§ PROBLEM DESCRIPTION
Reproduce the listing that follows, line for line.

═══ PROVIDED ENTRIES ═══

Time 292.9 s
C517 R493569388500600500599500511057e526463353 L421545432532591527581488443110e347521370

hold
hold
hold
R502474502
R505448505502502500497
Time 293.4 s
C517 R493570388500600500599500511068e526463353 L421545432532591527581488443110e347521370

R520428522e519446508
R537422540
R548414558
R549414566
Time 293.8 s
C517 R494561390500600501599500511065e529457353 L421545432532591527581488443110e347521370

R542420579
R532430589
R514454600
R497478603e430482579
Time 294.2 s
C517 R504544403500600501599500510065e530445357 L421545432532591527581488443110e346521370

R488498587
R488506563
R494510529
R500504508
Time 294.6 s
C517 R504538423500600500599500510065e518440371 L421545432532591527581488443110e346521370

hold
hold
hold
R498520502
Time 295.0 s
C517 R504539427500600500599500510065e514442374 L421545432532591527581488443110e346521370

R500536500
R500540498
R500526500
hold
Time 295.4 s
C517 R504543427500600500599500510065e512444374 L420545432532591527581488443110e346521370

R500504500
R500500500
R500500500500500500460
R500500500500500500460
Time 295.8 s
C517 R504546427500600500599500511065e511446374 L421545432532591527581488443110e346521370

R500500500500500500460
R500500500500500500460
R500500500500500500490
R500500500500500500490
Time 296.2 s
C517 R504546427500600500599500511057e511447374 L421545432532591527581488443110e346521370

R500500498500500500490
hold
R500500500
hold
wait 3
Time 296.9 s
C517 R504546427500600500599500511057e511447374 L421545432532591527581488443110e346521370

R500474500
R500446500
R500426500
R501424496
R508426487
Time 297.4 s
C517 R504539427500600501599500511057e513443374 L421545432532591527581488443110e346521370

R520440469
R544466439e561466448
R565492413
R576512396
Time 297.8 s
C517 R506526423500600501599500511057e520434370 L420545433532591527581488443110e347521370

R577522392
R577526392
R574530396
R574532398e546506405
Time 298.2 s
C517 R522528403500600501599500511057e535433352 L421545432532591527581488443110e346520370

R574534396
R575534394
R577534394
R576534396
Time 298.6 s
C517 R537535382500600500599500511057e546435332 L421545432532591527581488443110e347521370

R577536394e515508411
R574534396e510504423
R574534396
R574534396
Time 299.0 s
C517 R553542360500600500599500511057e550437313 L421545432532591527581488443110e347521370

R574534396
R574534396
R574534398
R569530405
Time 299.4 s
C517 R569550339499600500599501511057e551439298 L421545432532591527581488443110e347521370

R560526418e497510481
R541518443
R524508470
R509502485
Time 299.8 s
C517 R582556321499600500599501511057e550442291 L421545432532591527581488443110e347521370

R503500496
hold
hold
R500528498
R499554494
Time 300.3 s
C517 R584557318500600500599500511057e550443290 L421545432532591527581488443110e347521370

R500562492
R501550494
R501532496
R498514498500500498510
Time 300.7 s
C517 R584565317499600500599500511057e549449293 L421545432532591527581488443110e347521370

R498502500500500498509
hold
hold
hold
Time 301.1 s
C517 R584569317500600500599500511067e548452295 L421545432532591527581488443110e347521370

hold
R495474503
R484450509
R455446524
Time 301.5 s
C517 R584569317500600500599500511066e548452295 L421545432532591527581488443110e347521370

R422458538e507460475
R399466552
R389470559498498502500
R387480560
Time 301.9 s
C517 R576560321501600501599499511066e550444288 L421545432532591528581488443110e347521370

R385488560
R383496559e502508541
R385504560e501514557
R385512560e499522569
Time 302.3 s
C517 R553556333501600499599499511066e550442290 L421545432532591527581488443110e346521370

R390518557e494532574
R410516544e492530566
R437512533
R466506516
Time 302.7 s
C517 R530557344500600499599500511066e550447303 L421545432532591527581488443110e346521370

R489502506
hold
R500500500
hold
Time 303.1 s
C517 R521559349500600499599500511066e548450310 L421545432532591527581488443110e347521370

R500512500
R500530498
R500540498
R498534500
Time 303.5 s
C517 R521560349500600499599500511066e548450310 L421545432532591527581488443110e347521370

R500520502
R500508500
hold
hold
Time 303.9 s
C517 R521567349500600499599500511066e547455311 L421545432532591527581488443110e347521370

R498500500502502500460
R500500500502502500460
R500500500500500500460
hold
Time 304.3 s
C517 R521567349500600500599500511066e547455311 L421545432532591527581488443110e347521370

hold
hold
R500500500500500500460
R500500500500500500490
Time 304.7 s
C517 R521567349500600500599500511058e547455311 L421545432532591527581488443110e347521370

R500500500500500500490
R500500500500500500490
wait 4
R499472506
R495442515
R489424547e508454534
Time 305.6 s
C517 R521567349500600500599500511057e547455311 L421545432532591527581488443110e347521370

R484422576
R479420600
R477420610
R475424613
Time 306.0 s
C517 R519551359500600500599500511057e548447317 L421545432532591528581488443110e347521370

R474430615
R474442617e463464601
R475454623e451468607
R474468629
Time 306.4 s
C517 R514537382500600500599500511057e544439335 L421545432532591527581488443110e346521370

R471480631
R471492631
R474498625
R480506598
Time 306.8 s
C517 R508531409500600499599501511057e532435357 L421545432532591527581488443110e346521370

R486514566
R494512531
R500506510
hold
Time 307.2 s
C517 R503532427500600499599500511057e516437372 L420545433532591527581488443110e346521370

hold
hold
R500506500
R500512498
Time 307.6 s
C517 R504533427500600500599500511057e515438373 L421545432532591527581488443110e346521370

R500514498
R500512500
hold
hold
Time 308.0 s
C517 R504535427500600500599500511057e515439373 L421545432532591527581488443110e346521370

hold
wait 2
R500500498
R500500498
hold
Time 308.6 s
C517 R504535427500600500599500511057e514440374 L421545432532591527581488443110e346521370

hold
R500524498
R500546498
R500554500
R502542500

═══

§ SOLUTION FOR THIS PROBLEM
Time 292.9 s
C517 R493569388500600500599500511057e526463353 L421545432532591527581488443110e347521370

hold
hold
hold
R502474502
R505448505502502500497
Time 293.4 s
C517 R493570388500600500599500511068e526463353 L421545432532591527581488443110e347521370

R520428522e519446508
R537422540
R548414558
R549414566
Time 293.8 s
C517 R494561390500600501599500511065e529457353 L421545432532591527581488443110e347521370

R542420579
R532430589
R514454600
R497478603e430482579
Time 294.2 s
C517 R504544403500600501599500510065e530445357 L421545432532591527581488443110e346521370

R488498587
R488506563
R494510529
R500504508
Time 294.6 s
C517 R504538423500600500599500510065e518440371 L421545432532591527581488443110e346521370

hold
hold
hold
R498520502
Time 295.0 s
C517 R504539427500600500599500510065e514442374 L421545432532591527581488443110e346521370

R500536500
R500540498
R500526500
hold
Time 295.4 s
C517 R504543427500600500599500510065e512444374 L420545432532591527581488443110e346521370

R500504500
R500500500
R500500500500500500460
R500500500500500500460
Time 295.8 s
C517 R504546427500600500599500511065e511446374 L421545432532591527581488443110e346521370

R500500500500500500460
R500500500500500500460
R500500500500500500490
R500500500500500500490
Time 296.2 s
C517 R504546427500600500599500511057e511447374 L421545432532591527581488443110e346521370

R500500498500500500490
hold
R500500500
hold
wait 3
Time 296.9 s
C517 R504546427500600500599500511057e511447374 L421545432532591527581488443110e346521370

R500474500
R500446500
R500426500
R501424496
R508426487
Time 297.4 s
C517 R504539427500600501599500511057e513443374 L421545432532591527581488443110e346521370

R520440469
R544466439e561466448
R565492413
R576512396
Time 297.8 s
C517 R506526423500600501599500511057e520434370 L420545433532591527581488443110e347521370

R577522392
R577526392
R574530396
R574532398e546506405
Time 298.2 s
C517 R522528403500600501599500511057e535433352 L421545432532591527581488443110e346520370

R574534396
R575534394
R577534394
R576534396
Time 298.6 s
C517 R537535382500600500599500511057e546435332 L421545432532591527581488443110e347521370

R577536394e515508411
R574534396e510504423
R574534396
R574534396
Time 299.0 s
C517 R553542360500600500599500511057e550437313 L421545432532591527581488443110e347521370

R574534396
R574534396
R574534398
R569530405
Time 299.4 s
C517 R569550339499600500599501511057e551439298 L421545432532591527581488443110e347521370

R560526418e497510481
R541518443
R524508470
R509502485
Time 299.8 s
C517 R582556321499600500599501511057e550442291 L421545432532591527581488443110e347521370

R503500496
hold
hold
R500528498
R499554494
Time 300.3 s
C517 R584557318500600500599500511057e550443290 L421545432532591527581488443110e347521370

R500562492
R501550494
R501532496
R498514498500500498510
Time 300.7 s
C517 R584565317499600500599500511057e549449293 L421545432532591527581488443110e347521370

R498502500500500498509
hold
hold
hold
Time 301.1 s
C517 R584569317500600500599500511067e548452295 L421545432532591527581488443110e347521370

hold
R495474503
R484450509
R455446524
Time 301.5 s
C517 R584569317500600500599500511066e548452295 L421545432532591527581488443110e347521370

R422458538e507460475
R399466552
R389470559498498502500
R387480560
Time 301.9 s
C517 R576560321501600501599499511066e550444288 L421545432532591528581488443110e347521370

R385488560
R383496559e502508541
R385504560e501514557
R385512560e499522569
Time 302.3 s
C517 R553556333501600499599499511066e550442290 L421545432532591527581488443110e346521370

R390518557e494532574
R410516544e492530566
R437512533
R466506516
Time 302.7 s
C517 R530557344500600499599500511066e550447303 L421545432532591527581488443110e346521370

R489502506
hold
R500500500
hold
Time 303.1 s
C517 R521559349500600499599500511066e548450310 L421545432532591527581488443110e347521370

R500512500
R500530498
R500540498
R498534500
Time 303.5 s
C517 R521560349500600499599500511066e548450310 L421545432532591527581488443110e347521370

R500520502
R500508500
hold
hold
Time 303.9 s
C517 R521567349500600499599500511066e547455311 L421545432532591527581488443110e347521370

R498500500502502500460
R500500500502502500460
R500500500500500500460
hold
Time 304.3 s
C517 R521567349500600500599500511066e547455311 L421545432532591527581488443110e347521370

hold
hold
R500500500500500500460
R500500500500500500490
Time 304.7 s
C517 R521567349500600500599500511058e547455311 L421545432532591527581488443110e347521370

R500500500500500500490
R500500500500500500490
wait 4
R499472506
R495442515
R489424547e508454534
Time 305.6 s
C517 R521567349500600500599500511057e547455311 L421545432532591527581488443110e347521370

R484422576
R479420600
R477420610
R475424613
Time 306.0 s
C517 R519551359500600500599500511057e548447317 L421545432532591528581488443110e347521370

R474430615
R474442617e463464601
R475454623e451468607
R474468629
Time 306.4 s
C517 R514537382500600500599500511057e544439335 L421545432532591527581488443110e346521370

R471480631
R471492631
R474498625
R480506598
Time 306.8 s
C517 R508531409500600499599501511057e532435357 L421545432532591527581488443110e346521370

R486514566
R494512531
R500506510
hold
Time 307.2 s
C517 R503532427500600499599500511057e516437372 L420545433532591527581488443110e346521370

hold
hold
R500506500
R500512498
Time 307.6 s
C517 R504533427500600500599500511057e515438373 L421545432532591527581488443110e346521370

R500514498
R500512500
hold
hold
Time 308.0 s
C517 R504535427500600500599500511057e515439373 L421545432532591527581488443110e346521370

hold
wait 2
R500500498
R500500498
hold
Time 308.6 s
C517 R504535427500600500599500511057e514440374 L421545432532591527581488443110e346521370

hold
R500524498
R500546498
R500554500
R502542500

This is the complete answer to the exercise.